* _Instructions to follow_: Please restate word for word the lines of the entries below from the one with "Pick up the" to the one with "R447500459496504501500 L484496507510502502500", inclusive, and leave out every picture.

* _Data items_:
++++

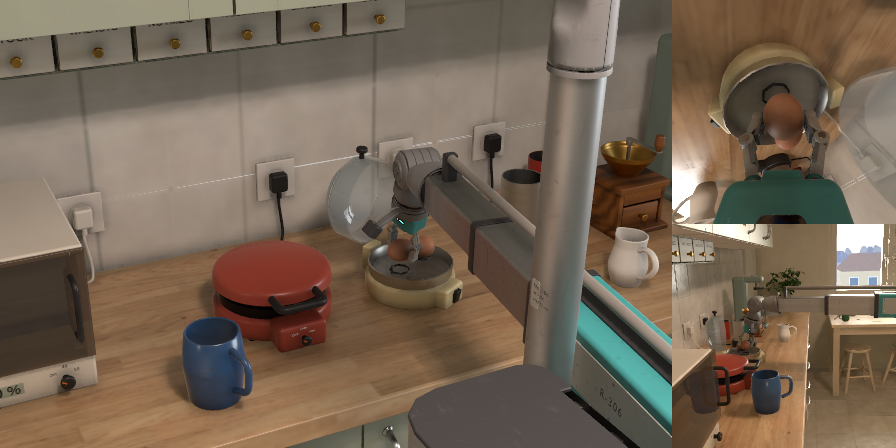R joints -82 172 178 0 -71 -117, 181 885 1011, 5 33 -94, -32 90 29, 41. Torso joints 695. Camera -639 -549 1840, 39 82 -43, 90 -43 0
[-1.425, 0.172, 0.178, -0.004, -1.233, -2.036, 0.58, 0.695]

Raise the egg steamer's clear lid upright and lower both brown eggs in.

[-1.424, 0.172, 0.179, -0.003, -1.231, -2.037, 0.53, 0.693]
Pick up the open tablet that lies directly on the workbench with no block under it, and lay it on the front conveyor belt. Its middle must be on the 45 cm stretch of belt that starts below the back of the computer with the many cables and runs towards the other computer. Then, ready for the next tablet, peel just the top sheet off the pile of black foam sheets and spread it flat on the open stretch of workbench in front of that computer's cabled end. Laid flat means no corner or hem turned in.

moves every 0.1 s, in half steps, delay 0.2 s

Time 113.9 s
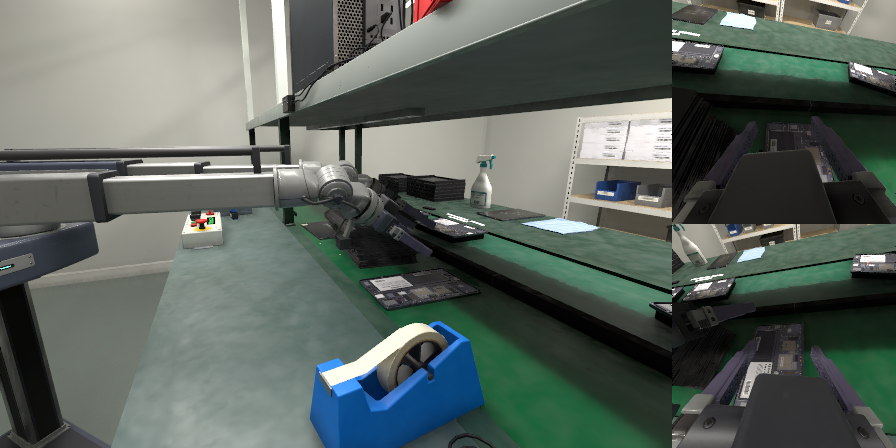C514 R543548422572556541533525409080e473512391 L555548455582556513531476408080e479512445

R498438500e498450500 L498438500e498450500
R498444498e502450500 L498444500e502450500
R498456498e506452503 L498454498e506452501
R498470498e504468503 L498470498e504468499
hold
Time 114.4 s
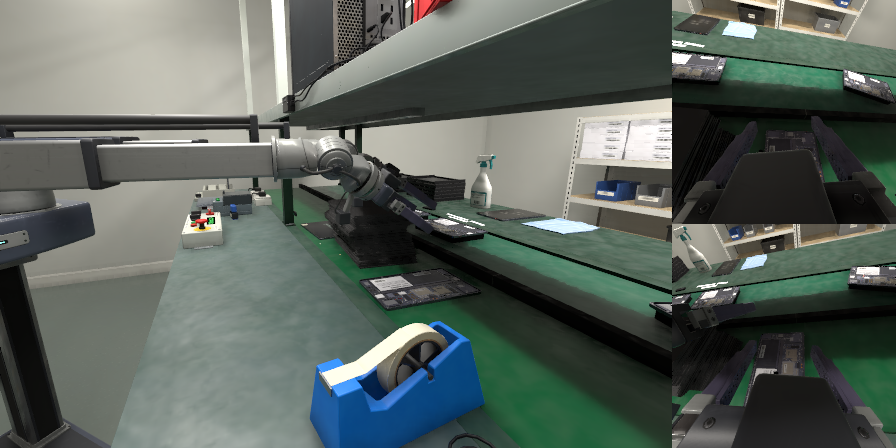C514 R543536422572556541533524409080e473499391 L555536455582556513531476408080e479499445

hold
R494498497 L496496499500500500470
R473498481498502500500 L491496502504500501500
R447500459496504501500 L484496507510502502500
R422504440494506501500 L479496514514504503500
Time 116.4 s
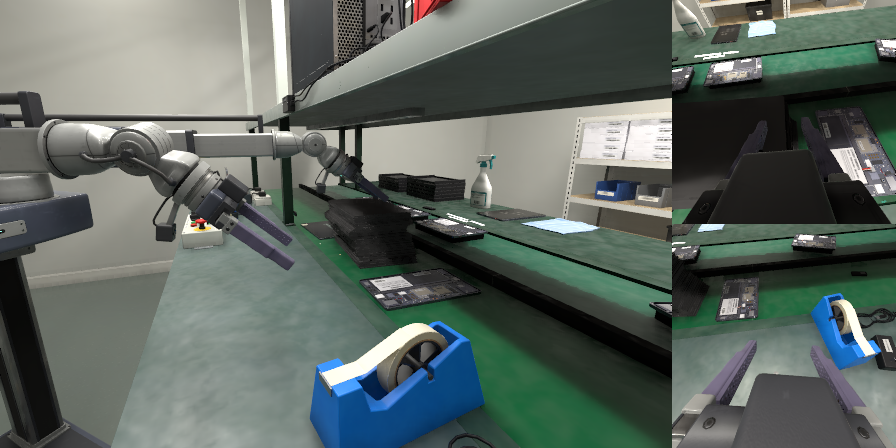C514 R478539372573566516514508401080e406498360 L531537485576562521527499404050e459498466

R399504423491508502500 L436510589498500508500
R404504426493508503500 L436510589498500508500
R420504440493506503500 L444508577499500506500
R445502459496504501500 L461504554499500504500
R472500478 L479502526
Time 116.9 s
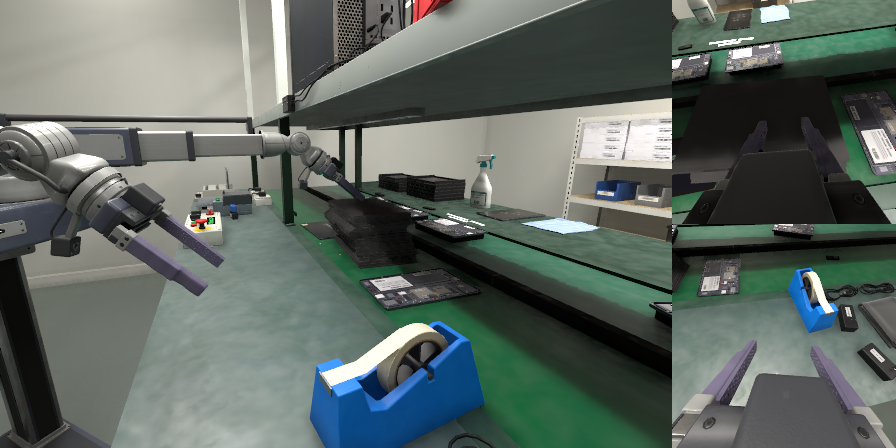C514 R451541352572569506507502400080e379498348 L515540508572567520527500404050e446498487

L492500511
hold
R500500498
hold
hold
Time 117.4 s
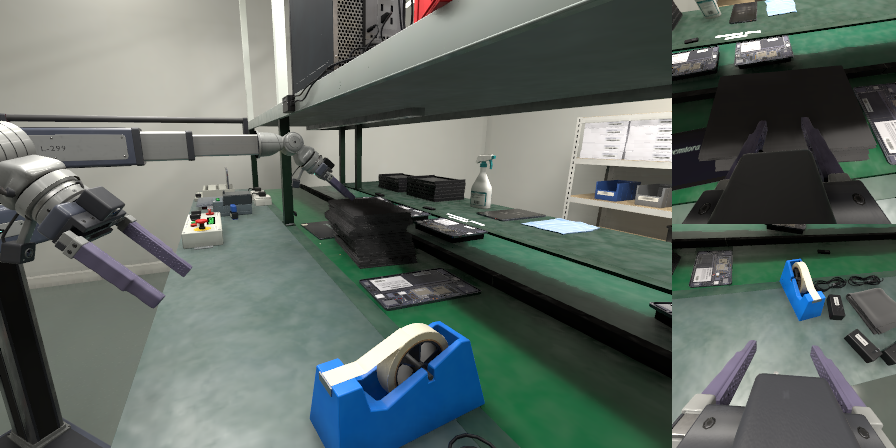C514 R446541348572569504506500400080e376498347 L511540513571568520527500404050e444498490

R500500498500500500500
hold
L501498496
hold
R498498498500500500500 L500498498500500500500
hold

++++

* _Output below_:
Pick up the open tablet that lies directly on the workbench with no block under it, and lay it on the front conveyor belt. Its middle must be on the 45 cm stretch of belt that starts below the back of the computer with the many cables and runs towards the other computer. Then, ready for the next tablet, peel just the top sheet off the pile of black foam sheets and spread it flat on the open stretch of workbench in front of that computer's cabled end. Laid flat means no corner or hem turned in.

moves every 0.1 s, in half steps, delay 0.2 s

Time 113.9 s
C514 R543548422572556541533525409080e473512391 L555548455582556513531476408080e479512445

R498438500e498450500 L498438500e498450500
R498444498e502450500 L498444500e502450500
R498456498e506452503 L498454498e506452501
R498470498e504468503 L498470498e504468499
hold
Time 114.4 s
C514 R543536422572556541533524409080e473499391 L555536455582556513531476408080e479499445

hold
R494498497 L496496499500500500470
R473498481498502500500 L491496502504500501500
R447500459496504501500 L484496507510502502500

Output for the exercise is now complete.